It’s important to realize what this book is and what it is not. This is not a new series of articles. It’s not a topical encyclopedia. And it’s not a storehouse for every important contribution to the doctrine of Scripture since the Reformation. Thy Word is Still Truth is a largely chronological collection of the most important statements on Scripture from those in those in the Reformed confessional tradition, especially in the line of Old Princeton. Because of this focus, there is nothing from D.A. Carson or J.I. Packer. In fact, besides an occasional piece from Luther or Spurgeon or Edwards, almost everyone included in the volume is either Presbyterian or Dutch Reformed, with the heavy emphasis on the former. This is not a knock on the book, just a description of what you’ll find.
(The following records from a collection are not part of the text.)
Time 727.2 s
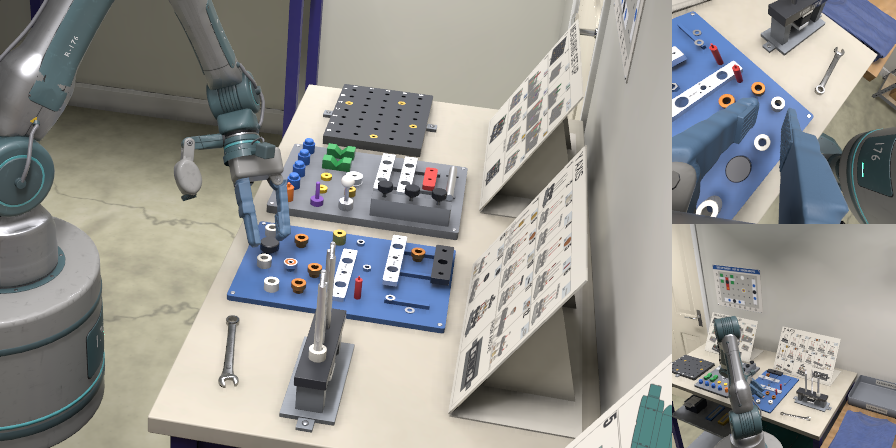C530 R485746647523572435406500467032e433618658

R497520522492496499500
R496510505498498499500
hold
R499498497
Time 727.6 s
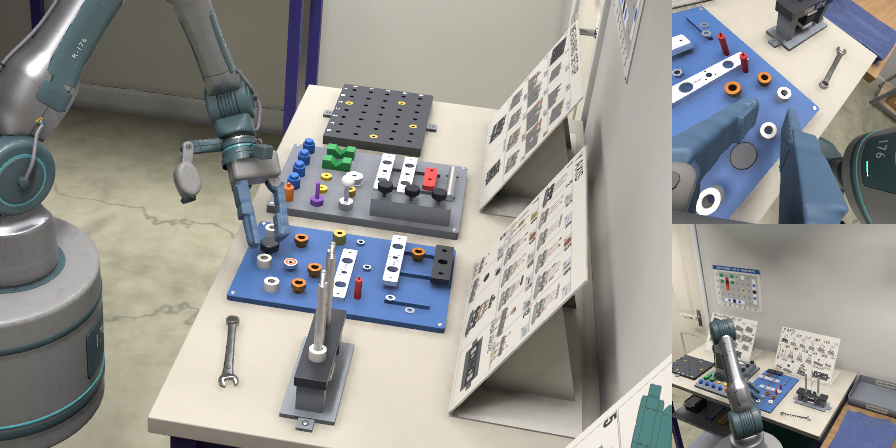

There is a lot to like in this volume.
First, Lillback and Gaffin have compiled the pertinent sections from the all significant Reformed systematicians. What a treat to have Calvin on Scripture, along with Turretin, Cunningham, Bavinck, Berkhof, and Hodge all in the same place.
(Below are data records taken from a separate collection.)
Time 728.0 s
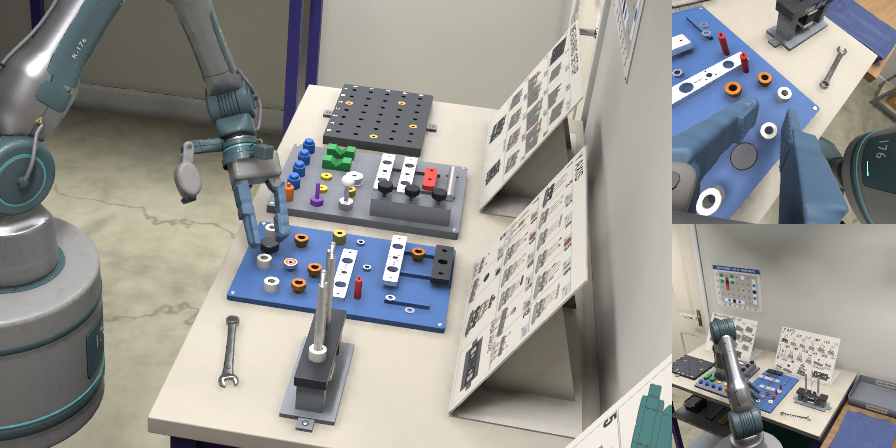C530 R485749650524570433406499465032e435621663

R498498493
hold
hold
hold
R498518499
Second, Part Two on the Reformed Confessions is outstanding. Not only can you find lesser known confessions like the Ten Conclusions of Berne (1528), the Scots Confession of Faith (1560), and the Irish Articles of Religion (1615), but the English text is side by side with the original language text (where the confession or catechism was first written in a language other than English).
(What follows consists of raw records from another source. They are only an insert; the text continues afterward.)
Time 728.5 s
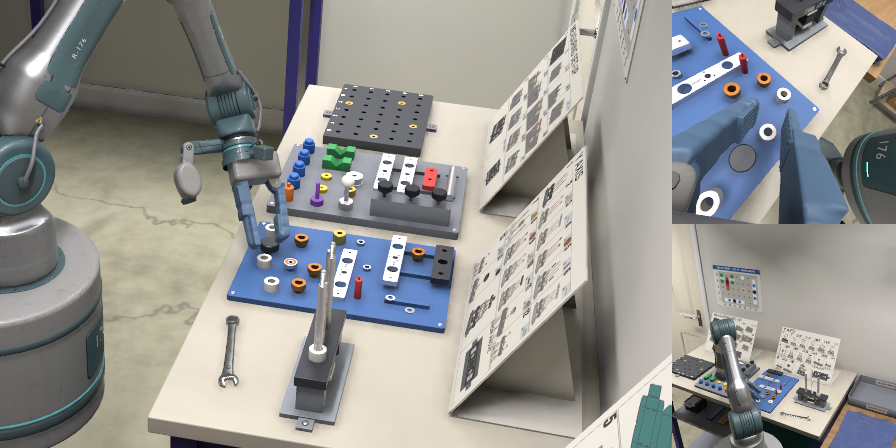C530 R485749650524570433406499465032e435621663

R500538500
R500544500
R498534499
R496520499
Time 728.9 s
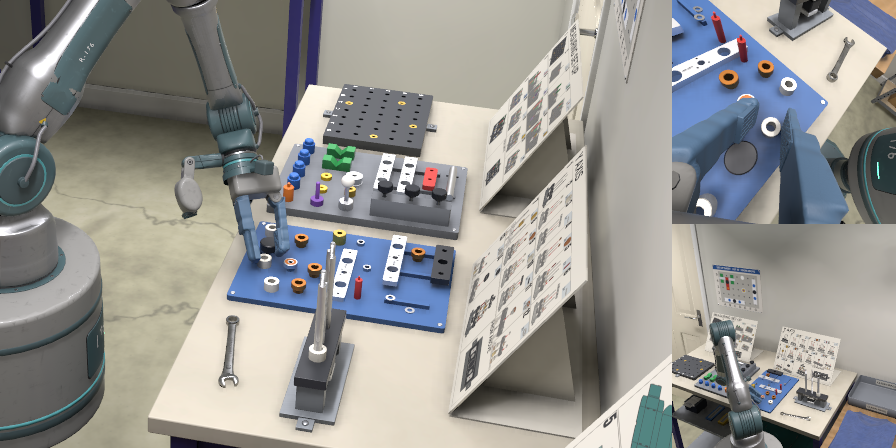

Third, there are a number of almost forgotten pieces that have been happily reprinted in this volume (see, for example, Louis Gaussen’s Theopneustia or the section from John Witherspoon’s Lectures on Divinity).
If you come up with a little extra cash, this would be a great book for your reference library. Presbyterian and Reformed pastors will find it especially useful. If nothing else, by the time you get to the very end of the book and enter into the Peter Enns controversy, it should be pretty clear which side best represents the Reformation-Confessional-Old Princeton-Westminster tradition.
November 14, 2013
Book Review: Systematic Theology by John Frame
When a longtime theologian finally publishes his systematic theology, it is bound to be a significant occasion. When a professor as widely read and engaging as John Frame does so, it deserves even more attention. This is a serious, yet accessible, theological textbook that can be used profitably by the young seminarian and the old pastor alike. It is rich, honest, careful, and faithful to Scripture.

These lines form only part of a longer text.